Thread: usage of indexes for inner joins

usage of indexes for inner joins

From

"Jan Theodore Galkowski"

Date:

28 September 2007, 01:50:19

I fear this has been asked many times about PostgreSQL, and I have read
the docs about how indexes are supposed to be defined and used, but I
don't understand why the engine and optimizer is doing what it does in
the simplest of situations.  Is it that its tuning is heavily data
dependent?

My case of interest is more complicated, but I decided to create a toy
case to try to understand.  Here it is:


  -- Table "foo" DDL

  CREATE TABLE "public"."foo"(

  "projectid" int4 NOT NULL ,

  "uid" int4 NOT NULL ,

  "name" varchar(254) NOT NULL ,

  "ver" varchar(127) NOT NULL ,

  "startdate" date NOT NULL ,

  "enddate" date NOT NULL ,

  "status" varchar(254) NOT NULL ,

  "percentdone" numeric(7,2) NOT NULL ,

  "championuid" int4 NOT NULL ,

  "pmuid" int4 NOT NULL ,

  PRIMARY KEY ("projectid")

  )  WITHOUT OIDS;


  -- Table "bignum" DDL

  CREATE TABLE "public"."bignum"(

  "thing" numeric(100) NOT NULL

  )  WITHOUT OIDS;

  CREATE INDEX "t" ON "public"."bignum" USING btree ("thing");


Running

    EXPLAIN ANALYZE SELECT A.* FROM bignum  B, foo  A WHERE A.projectid
    = B.thing;

yields:

    Nested Loop  (cost=0.00..15.51 rows=1 width=407) (actual
    time=0.041..0.041 rows=0 loops=1)

      Join Filter: ((a.projectid)::numeric = b.thing)  ->

        Seq Scan on bignum b (cost=0.00..1.01 rows=1 width=16) (actual
        time=0.024..0.027 rows=1 loops=1)  ->

        Seq Scan on foo a  (cost=0.00..11.80 rows=180 width=407) (actual
        time=0.003..0.003 rows=0 loops=1)

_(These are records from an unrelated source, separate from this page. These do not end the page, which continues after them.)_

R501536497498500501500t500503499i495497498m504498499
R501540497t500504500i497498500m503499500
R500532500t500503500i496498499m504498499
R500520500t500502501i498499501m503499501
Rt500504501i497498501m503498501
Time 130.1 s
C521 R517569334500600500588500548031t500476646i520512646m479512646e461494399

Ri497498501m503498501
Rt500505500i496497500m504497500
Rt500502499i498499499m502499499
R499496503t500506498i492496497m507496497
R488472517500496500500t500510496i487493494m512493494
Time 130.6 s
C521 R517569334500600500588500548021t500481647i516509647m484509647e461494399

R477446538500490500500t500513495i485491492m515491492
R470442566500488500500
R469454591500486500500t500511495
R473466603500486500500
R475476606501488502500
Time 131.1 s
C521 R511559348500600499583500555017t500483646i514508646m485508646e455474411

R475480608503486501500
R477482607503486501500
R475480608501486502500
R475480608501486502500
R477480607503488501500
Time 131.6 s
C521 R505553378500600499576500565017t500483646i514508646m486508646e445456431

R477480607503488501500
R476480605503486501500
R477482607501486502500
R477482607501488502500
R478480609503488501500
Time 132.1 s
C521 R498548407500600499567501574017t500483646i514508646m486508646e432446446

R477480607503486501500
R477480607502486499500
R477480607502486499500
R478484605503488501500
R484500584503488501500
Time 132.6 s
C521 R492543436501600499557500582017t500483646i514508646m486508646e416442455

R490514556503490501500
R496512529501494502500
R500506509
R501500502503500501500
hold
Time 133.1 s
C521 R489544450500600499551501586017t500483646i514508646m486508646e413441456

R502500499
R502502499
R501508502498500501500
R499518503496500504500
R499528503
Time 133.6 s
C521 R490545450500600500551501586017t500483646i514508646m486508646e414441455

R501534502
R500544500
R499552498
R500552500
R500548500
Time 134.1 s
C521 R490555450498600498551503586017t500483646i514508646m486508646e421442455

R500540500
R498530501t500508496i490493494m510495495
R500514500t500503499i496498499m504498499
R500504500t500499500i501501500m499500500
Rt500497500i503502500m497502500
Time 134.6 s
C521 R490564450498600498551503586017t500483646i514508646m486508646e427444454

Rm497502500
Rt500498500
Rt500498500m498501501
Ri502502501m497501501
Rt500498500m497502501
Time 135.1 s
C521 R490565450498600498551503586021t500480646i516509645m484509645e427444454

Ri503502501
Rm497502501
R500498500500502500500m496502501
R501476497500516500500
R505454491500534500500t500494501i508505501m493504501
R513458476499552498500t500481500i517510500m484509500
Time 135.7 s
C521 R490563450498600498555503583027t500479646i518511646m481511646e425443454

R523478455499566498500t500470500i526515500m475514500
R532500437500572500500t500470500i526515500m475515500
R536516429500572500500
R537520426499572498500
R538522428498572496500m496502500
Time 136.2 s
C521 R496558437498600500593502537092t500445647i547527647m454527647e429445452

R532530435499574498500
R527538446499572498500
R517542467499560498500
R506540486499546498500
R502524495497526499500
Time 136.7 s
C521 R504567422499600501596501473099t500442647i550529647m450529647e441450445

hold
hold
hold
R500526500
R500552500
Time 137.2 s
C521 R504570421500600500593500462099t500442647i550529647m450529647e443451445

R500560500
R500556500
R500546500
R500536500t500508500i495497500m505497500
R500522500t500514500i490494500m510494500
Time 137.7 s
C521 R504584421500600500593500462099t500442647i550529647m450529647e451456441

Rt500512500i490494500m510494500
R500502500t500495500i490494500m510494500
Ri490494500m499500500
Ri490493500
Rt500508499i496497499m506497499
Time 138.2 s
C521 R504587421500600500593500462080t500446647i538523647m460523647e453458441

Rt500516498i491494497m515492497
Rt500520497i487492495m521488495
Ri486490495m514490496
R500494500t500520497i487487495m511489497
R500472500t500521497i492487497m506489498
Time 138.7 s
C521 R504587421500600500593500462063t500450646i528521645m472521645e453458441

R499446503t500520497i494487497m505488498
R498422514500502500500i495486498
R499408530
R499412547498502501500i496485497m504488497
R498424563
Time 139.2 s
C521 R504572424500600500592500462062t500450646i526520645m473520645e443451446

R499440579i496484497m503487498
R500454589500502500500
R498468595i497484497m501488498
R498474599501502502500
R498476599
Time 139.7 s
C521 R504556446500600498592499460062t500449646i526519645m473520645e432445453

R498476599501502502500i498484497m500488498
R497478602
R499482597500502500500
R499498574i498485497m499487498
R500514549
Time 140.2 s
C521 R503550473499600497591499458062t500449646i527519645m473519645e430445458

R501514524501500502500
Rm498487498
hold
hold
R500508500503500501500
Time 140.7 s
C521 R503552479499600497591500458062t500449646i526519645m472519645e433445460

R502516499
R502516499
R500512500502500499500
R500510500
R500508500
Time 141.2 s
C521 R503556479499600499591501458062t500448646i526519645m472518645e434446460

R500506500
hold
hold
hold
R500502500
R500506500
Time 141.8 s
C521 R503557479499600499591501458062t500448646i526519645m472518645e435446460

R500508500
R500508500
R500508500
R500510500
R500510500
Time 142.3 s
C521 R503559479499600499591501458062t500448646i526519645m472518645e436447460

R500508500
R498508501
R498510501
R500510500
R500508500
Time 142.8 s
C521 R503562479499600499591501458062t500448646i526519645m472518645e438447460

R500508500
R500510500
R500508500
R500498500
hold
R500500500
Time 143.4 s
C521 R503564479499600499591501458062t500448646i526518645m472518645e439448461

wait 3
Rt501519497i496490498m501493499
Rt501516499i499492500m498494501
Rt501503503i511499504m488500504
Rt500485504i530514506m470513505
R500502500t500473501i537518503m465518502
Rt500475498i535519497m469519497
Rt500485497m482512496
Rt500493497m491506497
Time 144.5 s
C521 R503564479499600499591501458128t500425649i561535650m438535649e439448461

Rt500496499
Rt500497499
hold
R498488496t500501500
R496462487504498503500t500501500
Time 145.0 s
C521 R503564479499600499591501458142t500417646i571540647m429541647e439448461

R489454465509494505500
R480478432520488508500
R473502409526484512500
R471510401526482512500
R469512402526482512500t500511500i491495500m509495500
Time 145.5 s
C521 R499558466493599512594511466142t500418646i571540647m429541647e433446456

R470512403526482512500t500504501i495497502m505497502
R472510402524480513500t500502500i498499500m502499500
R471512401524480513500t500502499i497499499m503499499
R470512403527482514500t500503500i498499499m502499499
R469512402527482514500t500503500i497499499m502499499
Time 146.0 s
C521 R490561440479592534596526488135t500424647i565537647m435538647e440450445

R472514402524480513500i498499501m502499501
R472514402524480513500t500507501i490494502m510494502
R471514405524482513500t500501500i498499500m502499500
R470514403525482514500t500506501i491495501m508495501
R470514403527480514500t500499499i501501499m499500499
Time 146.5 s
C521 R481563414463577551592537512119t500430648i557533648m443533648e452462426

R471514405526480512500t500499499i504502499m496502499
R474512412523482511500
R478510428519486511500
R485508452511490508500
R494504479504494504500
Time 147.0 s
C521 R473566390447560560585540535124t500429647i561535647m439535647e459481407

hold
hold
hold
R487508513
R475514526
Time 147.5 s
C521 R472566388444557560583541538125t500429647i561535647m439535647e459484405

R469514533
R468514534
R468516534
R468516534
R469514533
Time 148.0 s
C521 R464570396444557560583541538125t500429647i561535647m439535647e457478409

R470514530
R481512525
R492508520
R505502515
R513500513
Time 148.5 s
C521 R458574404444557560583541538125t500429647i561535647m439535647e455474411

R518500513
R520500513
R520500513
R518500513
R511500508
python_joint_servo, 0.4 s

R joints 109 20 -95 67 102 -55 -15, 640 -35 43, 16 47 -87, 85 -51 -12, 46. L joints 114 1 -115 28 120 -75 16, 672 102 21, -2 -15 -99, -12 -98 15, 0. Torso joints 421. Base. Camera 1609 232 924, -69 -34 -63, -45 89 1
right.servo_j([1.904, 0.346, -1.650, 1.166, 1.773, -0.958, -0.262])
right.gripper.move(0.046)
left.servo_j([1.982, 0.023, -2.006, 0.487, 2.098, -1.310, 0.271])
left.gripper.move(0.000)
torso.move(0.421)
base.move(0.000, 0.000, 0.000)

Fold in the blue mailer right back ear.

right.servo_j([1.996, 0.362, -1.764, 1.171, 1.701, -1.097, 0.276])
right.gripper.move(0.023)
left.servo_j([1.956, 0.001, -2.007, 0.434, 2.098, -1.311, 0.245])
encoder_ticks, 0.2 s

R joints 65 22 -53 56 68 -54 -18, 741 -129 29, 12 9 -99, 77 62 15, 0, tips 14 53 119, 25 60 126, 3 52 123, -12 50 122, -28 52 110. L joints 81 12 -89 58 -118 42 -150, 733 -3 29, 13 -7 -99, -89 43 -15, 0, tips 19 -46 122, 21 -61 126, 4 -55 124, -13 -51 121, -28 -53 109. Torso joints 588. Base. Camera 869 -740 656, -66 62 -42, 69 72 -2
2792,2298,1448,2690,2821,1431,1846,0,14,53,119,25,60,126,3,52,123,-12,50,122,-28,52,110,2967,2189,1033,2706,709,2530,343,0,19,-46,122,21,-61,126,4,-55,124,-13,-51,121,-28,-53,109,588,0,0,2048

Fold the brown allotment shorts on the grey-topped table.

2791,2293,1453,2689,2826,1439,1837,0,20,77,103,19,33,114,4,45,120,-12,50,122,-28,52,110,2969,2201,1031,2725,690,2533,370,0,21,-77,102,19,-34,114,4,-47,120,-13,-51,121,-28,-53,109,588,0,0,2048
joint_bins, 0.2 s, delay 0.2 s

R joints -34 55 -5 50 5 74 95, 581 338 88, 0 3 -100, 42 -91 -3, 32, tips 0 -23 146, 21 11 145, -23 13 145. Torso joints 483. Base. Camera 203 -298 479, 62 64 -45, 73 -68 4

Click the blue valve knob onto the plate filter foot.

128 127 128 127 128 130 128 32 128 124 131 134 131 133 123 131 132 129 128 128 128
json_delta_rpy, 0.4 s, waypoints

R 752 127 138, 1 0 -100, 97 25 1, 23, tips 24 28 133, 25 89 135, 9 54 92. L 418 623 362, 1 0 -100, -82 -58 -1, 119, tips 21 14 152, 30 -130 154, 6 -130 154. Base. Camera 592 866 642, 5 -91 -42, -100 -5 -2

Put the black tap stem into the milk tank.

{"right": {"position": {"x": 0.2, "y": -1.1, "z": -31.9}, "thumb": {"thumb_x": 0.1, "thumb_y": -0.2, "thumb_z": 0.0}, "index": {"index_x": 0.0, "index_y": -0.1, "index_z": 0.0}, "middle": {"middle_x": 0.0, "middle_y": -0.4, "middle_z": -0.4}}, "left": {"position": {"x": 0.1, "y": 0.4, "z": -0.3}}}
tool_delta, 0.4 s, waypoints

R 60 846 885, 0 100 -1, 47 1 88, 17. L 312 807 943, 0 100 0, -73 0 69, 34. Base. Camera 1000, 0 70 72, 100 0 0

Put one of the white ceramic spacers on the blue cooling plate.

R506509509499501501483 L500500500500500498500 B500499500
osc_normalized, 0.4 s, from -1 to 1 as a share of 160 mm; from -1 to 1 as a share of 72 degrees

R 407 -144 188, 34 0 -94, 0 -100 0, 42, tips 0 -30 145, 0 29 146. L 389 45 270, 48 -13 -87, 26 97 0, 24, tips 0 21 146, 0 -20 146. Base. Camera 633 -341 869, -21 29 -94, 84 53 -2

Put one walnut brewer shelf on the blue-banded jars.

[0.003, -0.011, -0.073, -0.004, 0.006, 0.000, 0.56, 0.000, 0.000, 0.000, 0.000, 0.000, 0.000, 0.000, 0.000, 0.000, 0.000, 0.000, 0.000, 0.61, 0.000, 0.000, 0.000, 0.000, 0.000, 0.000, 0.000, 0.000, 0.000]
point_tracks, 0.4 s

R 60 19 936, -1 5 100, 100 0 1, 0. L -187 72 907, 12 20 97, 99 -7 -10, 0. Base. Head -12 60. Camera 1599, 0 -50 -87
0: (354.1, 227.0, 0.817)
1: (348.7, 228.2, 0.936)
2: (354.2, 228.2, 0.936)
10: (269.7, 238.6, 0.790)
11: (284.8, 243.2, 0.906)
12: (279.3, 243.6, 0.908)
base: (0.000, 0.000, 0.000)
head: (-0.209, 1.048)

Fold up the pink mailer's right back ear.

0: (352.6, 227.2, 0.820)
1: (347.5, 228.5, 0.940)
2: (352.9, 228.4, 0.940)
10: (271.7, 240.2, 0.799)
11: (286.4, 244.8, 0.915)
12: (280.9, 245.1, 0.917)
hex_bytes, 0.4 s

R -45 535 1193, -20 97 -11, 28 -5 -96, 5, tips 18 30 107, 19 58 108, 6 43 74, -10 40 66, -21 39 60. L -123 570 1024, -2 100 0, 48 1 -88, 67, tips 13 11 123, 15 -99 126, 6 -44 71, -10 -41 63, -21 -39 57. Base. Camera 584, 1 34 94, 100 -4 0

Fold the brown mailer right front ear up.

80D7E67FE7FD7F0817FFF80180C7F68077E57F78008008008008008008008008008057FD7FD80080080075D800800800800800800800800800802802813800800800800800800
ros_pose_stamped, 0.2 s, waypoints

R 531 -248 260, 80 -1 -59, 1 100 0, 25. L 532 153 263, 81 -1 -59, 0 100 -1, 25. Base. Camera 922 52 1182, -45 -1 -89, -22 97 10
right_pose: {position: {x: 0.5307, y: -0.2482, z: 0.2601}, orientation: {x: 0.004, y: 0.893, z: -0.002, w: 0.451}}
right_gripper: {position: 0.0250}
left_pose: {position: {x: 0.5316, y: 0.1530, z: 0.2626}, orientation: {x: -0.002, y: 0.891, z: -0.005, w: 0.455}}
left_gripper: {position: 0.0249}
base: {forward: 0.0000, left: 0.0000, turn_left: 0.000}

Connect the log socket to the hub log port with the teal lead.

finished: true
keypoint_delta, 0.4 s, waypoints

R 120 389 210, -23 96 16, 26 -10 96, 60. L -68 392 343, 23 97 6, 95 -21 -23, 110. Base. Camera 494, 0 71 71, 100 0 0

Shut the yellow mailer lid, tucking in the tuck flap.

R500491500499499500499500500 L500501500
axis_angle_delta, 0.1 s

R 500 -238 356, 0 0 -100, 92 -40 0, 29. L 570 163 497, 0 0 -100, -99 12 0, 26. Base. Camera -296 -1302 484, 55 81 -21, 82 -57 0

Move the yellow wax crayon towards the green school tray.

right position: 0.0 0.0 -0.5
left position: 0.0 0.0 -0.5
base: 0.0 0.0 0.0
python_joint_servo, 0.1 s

    Total runtime: .169 ms ;

Like *how* *come*?  There are indexes on both columns of the join.  Is
it the NUMERIC datatype messing things up?  Unlikely, as I've seen the
same with INTEGERs.

If it is data dependent (these tables are presently empty), any
suggestions as to how to tune a database for unknown mixes of data?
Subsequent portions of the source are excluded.